We reviewed the reported cases of skeletal muscle metastasis from gastric cancer. To search the literature, we used key words of “gastric cancer (or carcinoma)” and “muscle (or musclar) metastasis (or metastases)”, and found five cases that had metachronous skeletal muscle metastasis without any other organ metastases after curative gastrectomy (Table 1) [2, 7,8,9,10]. In detail, all cases were male, and median age was 60.5 years (range 47–75 years). Median duration between gastrectomy and muscle metastasis was 14 months (range 7–60 months). Four cases had multiple muscle metastases, and the remaining two cases had solitary metastasis.
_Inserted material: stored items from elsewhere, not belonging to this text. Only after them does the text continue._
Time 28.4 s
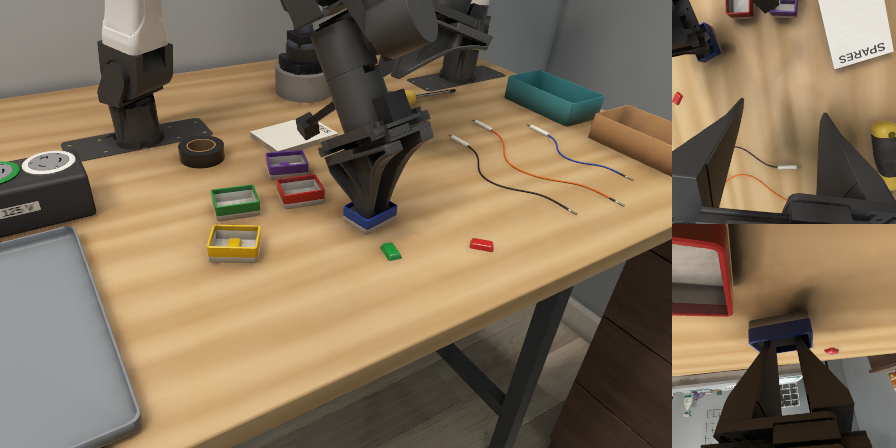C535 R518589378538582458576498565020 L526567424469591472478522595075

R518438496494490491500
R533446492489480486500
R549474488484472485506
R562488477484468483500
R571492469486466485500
The histologic type was described in four cases, and all of these four cases had undifferentiated adenocarcinoma. The stage of gastric cancer was described in four cases, including three cases of stage IIA and one case of stage IB. These findings suggest that skeletal muscle metastasis without any other organ metastases tend to occur in patients with relatively early stage disease and undifferentiated adenocarcinoma.
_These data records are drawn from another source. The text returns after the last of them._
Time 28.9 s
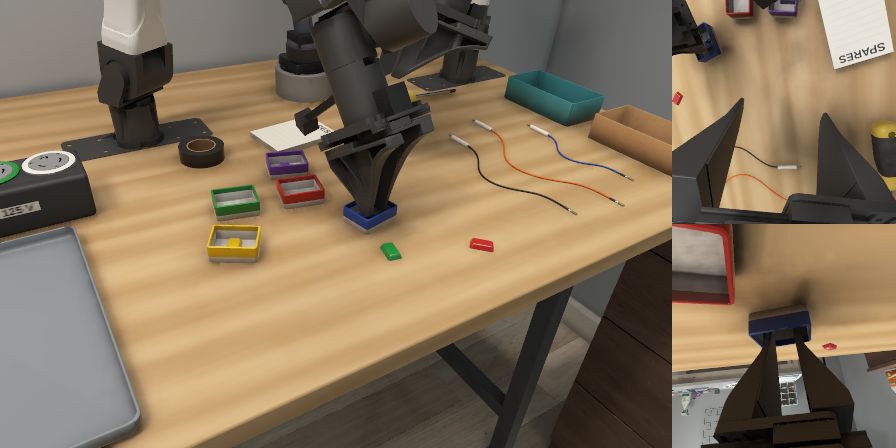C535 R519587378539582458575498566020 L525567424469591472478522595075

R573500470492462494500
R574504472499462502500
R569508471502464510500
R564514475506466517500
Table 1 Review of the six reported cases of metachronous skeletal muscle metastasis after curative gastrectomy

Among the six reported cases, surgical excision was performed in only one case with solitary muscle metastasis (Table 2). Surgical excision was reported to relieve the pain due to the muscle metastasis [5]. Radiotherapy may also be effective in relieving pain and reduction in the size of metastatic lesions [5]. Chemotherapy is considered as the standard treatment for the muscle metastasis of gastric cancer. Four cases, including the present case, underwent chemotherapy. These included doxorubicin, a combination chemotherapy of 5-fluorouracil, leucovorin, and cisplatin, a combination chemotherapy of S-1 and cisplatin, chemotherapy plus trastuzumab. A phase III trial demonstrated that the overall survival was better in patients with advanced gastric cancer treated with S-1 and cisplatin than with S-1 alone [11]. Based on the results of this trial, the Japanese gastric cancer treatment guidelines recommend a combination of S-1 and cisplatin as the first-line chemotherapy for recurrent gastric cancer [12]. In the present case, the pain had been manageable with an oral analgesic. Therefore, we firstly performed a combination chemotherapy of S-1 and cisplatin, and the present case was the only case that underwent S-1-based chemotherapy among the reported cases.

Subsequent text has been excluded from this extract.